Later works completely ignored the gods in explaining the origins of the world. Anaximander (and, to some extent, his Indian contemporaries) spoke of a chaotic mass of stuff in eternal motion that created explosions in space, antagonisms between heat and cold that created a nucleus. The cold produced a watery earth wrapped in clouds. The hot was a permanent ring of flame that surrounded earth, and when it burst all was cold till the sun, moon and stars, flames in the sky, dried the earth and the seas reduced in size. Life emerged from the slime. First to come were sea-urchin type creatures, then land animals and, finally, man. Natural events, not supernatural forces, were responsible for the creation of our world. Orthodox monotheists still deny this fact. Perhaps we would have been better off under paganism.

What was it about ancient Greece in the first millennium BCE that made its culture so important for the epochs that followed? It was not alone in producing a high-quality literary culture. The bronze age past that it shared with China and India helped in the formation of the other two civilisations as well: Homer's epics had their counterparts in the Chinese classics and the Vedas. And, even more interestingly, all three civilisations were, in the middle of that millennium, engaged in sharp philosophical and scientific debates. But geography and size differentiated each from the other and China and India from Greece, determining in the last instance their evolutions from antiquity to modernity. Max Horkheimer and Theodor Adorno's Dialectic of Enlightenment traces enlightenment thinking back to the age of Homer. And Gibbon predicts in The Decline and Fall of the Roman Empire that the synthesis created by the death of antiquity and the fall of Rome constituted "a revolution which will ever be remembered, and is still felt by the nations of the earth". It is today: the domination of the west is being challenged economically from the east but it is far from over.

The Greek city-states politicised citizen and subject, creating institutions that were way ahead of anything in China or India. The politicians of antiquity exercised a political and military, if not economic, hegemony on the culture as a whole. The idea of democracy was first born and practised here. At that time it was regarded as subversive by some and regularly strangled by despots and dictators – as it is today. The wealth on which the dazzling urban culture was based lay in the countryside. It was landed proprietors who controlled the production of oil, wine and corn, without which the cities would have collapsed. It is this that makes Hesiod's Works and Days unique as a document from that period. It also gives us a few ideas as to the background of the poet himself, something impossible to detect in Homer (or, a millennium later, in Shakespeare). Hesiod's father was a poor peasant-farmer, a migrant who went in search of work: "He was fleeing you can be sure, from something other / Than wealth and good things: loathsome poverty / Zeus visits upon men."

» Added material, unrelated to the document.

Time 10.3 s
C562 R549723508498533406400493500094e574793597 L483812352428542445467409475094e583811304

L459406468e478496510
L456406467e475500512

The poet admired his father's virtues, but despised his brother. That loafer was no help at all. Instead of working, the idiot chattered his life away, refusing to accept that "work is no shame, not working is the shame". Works and Days is the product of an amazingly gifted peasant poet who stresses the rituals and restraints of the time insofar as they involve men: "Don't piss standing up while facing the sun. / Between sunset and sunrise, remember, / Don't piss on the road or on the roadside, / Or naked. The blessed gods own the night. / A religious man squats down, if he's got any sense, / Or he goes by the wall of an enclosed courtyard." This particular ritual is virtually the same as Islamic rituals today – though not what follows, which might well have been another reprimand to his reprobate brother: "Don't let your privates be seen smeared with semen / Near the hearth at home. Be careful to avoid this."

On a loftier plane, Hesiod suggested a moral universe that appears to be absent from the world of contemporary politics, war and law: "But if you bear false witness / Or lie under oath, and by damaging Justice / Ruin yourself beyond hope of cure, your bloodline / Will weaken and your descendants die out."

The prescription is on the mark. The prediction, alas, has yet to be fulfilled. If we wish, we can still learn a great deal from the ancients. Hesiod is a good place to start.